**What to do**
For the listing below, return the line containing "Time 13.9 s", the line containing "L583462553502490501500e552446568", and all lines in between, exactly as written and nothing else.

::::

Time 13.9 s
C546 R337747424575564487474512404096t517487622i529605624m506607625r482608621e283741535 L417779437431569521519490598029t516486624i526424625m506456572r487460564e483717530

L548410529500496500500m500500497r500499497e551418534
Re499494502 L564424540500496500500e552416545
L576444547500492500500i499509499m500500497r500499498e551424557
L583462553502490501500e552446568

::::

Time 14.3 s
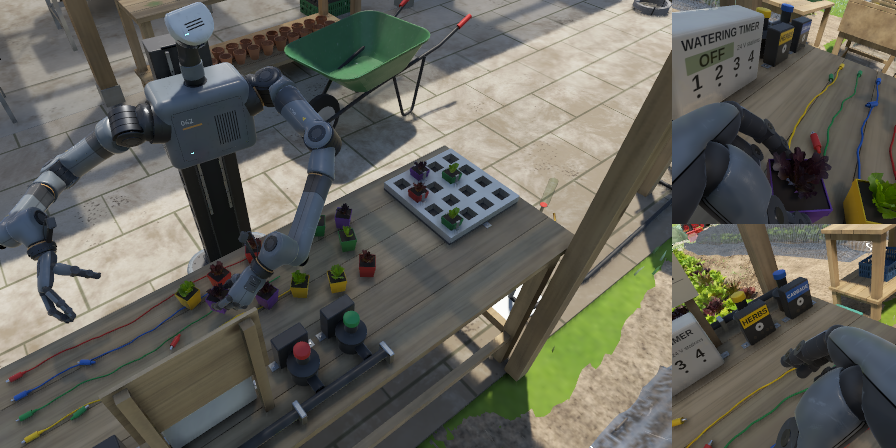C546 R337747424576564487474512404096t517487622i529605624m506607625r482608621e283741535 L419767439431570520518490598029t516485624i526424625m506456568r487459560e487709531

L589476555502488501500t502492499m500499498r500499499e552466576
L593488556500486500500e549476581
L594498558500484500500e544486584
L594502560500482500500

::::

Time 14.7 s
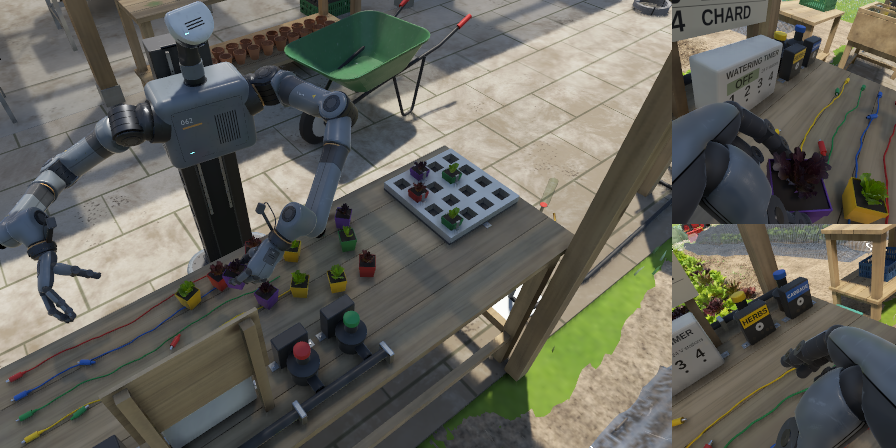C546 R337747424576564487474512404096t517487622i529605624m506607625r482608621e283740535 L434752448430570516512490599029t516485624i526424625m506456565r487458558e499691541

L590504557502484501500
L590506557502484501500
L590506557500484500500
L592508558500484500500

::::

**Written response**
Time 13.9 s
C546 R337747424575564487474512404096t517487622i529605624m506607625r482608621e283741535 L417779437431569521519490598029t516486624i526424625m506456572r487460564e483717530

L548410529500496500500m500500497r500499497e551418534
Re499494502 L564424540500496500500e552416545
L576444547500492500500i499509499m500500497r500499498e551424557
L583462553502490501500e552446568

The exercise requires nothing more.